W nocy przez Holandię przeszła wichura
Powalone drzewa, fruwające gałęzie, wysokie fale, spadające dachówki i rusztowania.
Z wtorku na środę przez Holandię przeszła potężna wichura. We wtorek o godzinie 23.00 ogłoszono kod pomarańczowy (najwyższy czerwony), który odwołano dopiero nad ranem.
Bardzo mocno wiało w prowincjach Zuid i Noord-Holland, Friesland i Groningen. (wideo pod tekstem)
W tych prowincjach wiatr osiągał prędkość do około 100 km/h.
Noordlaren (okolice Groningen) ogromne drzewo spadło na jadący samochód. Według świadków kierowca odniósł tylko niewielkie obrażenia.

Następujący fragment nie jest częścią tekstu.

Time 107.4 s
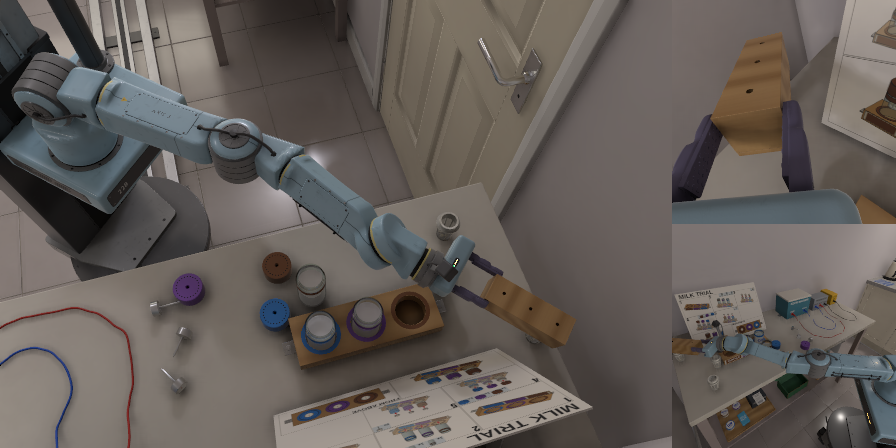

Podobny wypadek miał miejsce w Arnhem na Amsterdamseweg (N224), również tam kierowca miał dużo szczęścia, ogromne drzewo spadając oparło się głównie na gałęziach. Dzięki temu kierowca uszedł z życiem.
Na trasach A67 i A28 przewracały się samochody dostawcze, na szczęście nikt nie odniósł ciężkich obrażeń.
Sztormowa pogoda najbardziej dała się we znaki mieszkańcom holenderskiego wybrzeża.
We Vlissingen wiało najmocniej, prędkość wiatru dochodziła do 115 km/h.
Wraz z wichurą nadszedł bardzo ciepły front, wtorek był najcieplejszym 17 listopada jaki kiedykolwiek zanotowano w Holandii, o godzinie 20.10 padł rekord 15,6 stopnia.
Poprzedni rekord z 1980 roku wnosił 14,9 stopnia. (inne ciekawostki o pogodzie w Holandii tutaj: http://mojaholandia.nl/category/moja-holandia/pogoda-w-holandii )
Od soboty odczuwalne duże ochłodzenie, temperatura spadnie w dzień do około 8 stopni. W niedzielę i poniedziałek nad ranem możliwe przymrozki.